Steps should be taken immediately to revive the Dharmapuri District Silk Reeling and Yarn Twisting Services Industrial Cooperative Society, Bagalur, near Hosur in Krishnagiri district, said members of the society. The Khadi and Village Industries Commission (KVIC) had suspended its certification to procure products from this society from 2005.
M. Ismail, Special Officer of the Society told The Hindu on Tuesday that the society was making profit for 25 years from 1980 to 2005.
The society established a reeling unit in 1997 at a cost of Rs. 2.90 lakhs behind the Bagalur Bus Stand with the financial support under Integrated Cooperative Development Programme. The entire loan amount was repaid by the society. Now the reeling unit has six employees and is being run with own funds, Mr. Ismail said.
In 2005, KVIC officials refused to certify the society as some of the members had switched to mechanised weaving. And again in December 2009 they inspected the society and units run by its members. Now the society is expecting certification from the KVIC to sell its products to KVIC units in the state.
Many members of the society complain that they have not received wages in the last six years. Mr. Ismail said that many KVIC units owe large amount to the society. Some of them were paying in instalments and the same was being distributed to the members.When the society became sick, hundreds of families depending on reeling and warping had to depend on the orders placed by private silk manufactures from Bangalore and Sharjapur in Karnataka. .
A large number of women in Bagalur and its surrounding areas depend on twisting and reeling jobs for a livelihood. They get a meagre Rs. 8 an hour. Most of them work for five to six hours a day. Some of the people in the area have set up units in their houses and sourcing job work from private silk traders in Karnataka.

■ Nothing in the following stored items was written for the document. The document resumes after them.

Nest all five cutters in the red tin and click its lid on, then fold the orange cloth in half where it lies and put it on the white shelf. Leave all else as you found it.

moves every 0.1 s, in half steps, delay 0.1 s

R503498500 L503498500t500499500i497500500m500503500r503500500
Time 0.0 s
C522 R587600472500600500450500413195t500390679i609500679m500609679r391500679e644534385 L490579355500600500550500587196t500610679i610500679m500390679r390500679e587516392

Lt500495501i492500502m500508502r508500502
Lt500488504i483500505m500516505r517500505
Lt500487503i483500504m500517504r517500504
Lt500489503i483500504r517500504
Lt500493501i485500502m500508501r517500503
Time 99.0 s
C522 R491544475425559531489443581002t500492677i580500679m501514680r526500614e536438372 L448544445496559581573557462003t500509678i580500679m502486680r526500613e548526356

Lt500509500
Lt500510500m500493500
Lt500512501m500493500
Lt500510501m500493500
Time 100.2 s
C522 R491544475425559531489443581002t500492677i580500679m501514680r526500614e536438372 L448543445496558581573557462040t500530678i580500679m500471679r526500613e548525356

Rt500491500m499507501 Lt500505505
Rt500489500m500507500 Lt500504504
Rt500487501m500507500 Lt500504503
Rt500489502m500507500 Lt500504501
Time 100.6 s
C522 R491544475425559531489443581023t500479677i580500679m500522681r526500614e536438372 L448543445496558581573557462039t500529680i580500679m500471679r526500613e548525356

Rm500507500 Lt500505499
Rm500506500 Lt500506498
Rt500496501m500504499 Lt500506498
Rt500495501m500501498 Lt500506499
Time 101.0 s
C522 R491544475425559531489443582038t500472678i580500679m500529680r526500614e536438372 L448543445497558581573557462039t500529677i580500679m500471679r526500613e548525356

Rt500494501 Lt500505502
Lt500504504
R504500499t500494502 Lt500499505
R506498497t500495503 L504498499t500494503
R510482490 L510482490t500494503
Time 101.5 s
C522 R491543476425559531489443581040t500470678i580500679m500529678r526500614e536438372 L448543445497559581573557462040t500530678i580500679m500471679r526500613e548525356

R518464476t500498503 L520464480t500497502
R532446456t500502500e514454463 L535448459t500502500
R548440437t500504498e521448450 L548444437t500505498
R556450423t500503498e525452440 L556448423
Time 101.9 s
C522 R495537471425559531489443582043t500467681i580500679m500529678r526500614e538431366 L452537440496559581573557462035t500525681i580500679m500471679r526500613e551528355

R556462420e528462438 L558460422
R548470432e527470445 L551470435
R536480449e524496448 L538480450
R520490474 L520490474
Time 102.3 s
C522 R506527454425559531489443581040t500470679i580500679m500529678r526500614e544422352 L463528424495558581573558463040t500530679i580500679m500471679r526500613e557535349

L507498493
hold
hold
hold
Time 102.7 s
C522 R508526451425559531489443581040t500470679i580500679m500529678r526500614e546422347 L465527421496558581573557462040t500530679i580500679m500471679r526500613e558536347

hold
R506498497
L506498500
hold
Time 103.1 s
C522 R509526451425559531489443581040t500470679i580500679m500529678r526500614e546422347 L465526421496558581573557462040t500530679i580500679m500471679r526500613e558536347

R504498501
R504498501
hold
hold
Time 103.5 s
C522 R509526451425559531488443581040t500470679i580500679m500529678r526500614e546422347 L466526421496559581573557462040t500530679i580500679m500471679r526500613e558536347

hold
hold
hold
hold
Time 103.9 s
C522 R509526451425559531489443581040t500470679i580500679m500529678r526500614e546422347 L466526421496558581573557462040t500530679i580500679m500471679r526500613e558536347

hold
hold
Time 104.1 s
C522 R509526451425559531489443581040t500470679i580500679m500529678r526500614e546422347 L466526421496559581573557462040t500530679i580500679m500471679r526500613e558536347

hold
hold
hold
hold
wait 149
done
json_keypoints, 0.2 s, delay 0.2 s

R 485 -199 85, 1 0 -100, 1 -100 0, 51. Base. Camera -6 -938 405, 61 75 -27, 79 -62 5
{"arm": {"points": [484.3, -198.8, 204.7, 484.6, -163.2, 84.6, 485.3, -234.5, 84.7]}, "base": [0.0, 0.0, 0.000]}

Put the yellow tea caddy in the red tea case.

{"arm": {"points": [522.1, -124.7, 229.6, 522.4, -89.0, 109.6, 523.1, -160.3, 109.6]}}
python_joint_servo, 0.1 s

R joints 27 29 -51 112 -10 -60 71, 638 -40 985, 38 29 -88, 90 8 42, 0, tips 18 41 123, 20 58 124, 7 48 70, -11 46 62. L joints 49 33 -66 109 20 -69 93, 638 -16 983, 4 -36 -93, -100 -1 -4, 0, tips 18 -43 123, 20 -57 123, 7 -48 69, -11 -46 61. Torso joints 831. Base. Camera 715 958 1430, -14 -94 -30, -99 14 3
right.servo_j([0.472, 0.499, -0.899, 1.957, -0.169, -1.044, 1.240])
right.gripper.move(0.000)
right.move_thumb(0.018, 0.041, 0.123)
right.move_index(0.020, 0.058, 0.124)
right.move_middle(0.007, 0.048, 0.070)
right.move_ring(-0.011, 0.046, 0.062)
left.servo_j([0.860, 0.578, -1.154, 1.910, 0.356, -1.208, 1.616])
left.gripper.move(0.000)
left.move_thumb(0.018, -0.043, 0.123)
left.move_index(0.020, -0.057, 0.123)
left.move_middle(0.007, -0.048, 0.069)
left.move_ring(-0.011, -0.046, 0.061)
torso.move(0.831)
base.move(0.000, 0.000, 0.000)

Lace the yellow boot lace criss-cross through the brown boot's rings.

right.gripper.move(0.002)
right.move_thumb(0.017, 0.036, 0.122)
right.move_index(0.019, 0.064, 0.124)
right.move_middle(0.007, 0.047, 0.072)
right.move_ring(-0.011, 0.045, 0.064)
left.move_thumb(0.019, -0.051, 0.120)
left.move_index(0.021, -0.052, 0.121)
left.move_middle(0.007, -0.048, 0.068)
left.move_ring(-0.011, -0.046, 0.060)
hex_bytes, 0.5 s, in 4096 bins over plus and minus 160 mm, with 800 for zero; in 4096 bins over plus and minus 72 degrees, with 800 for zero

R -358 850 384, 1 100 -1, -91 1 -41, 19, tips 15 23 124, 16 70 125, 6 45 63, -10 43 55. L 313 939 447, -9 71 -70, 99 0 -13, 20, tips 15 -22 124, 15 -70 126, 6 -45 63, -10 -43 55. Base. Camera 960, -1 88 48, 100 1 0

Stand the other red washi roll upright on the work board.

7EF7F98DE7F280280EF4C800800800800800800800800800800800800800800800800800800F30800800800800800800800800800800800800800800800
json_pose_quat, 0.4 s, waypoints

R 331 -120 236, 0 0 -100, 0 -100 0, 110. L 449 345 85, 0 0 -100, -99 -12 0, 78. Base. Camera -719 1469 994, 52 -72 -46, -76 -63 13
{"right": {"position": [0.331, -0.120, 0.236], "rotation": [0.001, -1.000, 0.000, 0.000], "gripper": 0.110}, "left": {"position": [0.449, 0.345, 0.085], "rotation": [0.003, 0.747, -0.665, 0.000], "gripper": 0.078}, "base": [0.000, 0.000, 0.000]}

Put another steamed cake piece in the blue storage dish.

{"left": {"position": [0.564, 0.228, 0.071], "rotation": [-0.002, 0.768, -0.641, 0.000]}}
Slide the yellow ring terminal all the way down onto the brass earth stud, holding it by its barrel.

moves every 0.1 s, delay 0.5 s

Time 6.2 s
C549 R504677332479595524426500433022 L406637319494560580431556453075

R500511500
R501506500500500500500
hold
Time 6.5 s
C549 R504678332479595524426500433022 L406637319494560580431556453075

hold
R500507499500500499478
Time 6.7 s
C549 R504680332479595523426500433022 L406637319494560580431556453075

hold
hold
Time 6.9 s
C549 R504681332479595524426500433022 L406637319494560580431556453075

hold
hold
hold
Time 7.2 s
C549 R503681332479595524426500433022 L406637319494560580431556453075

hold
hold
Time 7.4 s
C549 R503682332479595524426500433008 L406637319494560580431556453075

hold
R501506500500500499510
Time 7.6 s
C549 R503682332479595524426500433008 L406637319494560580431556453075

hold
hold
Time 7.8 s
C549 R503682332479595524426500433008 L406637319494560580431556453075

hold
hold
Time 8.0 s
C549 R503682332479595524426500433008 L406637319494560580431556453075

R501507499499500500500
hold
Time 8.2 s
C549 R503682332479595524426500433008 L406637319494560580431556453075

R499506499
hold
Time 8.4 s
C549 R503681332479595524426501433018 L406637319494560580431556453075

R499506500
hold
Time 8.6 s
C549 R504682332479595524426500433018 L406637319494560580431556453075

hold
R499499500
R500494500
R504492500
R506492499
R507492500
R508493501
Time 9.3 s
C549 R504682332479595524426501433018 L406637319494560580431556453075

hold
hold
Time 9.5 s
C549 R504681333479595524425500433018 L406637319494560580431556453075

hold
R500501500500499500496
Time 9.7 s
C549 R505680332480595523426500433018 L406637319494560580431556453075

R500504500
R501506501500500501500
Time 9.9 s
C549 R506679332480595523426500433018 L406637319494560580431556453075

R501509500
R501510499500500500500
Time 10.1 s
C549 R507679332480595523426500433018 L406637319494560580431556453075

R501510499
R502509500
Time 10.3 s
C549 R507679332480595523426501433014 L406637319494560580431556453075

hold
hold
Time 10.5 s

Hundreds of weavers who have set up power looms too are facing difficulties, as they are not getting remunerative wages. They get Rs. 350 a piece of silk sari and most of them weave three saris a week with the help of an assistant. Whereas, for weaving silk shirting material, they used to get Rs. 8 a metre. One can weave a maximum of 10 metres a day.
N. Jagadamba, working in a twisting unit for five to six hours said that she has to look after her mentally-retarded husband and an ailing father-in-law and mother-in-law.
“As many of us cannot even meet the cost of production, the only solution lies in the revival of the society,” say weavers.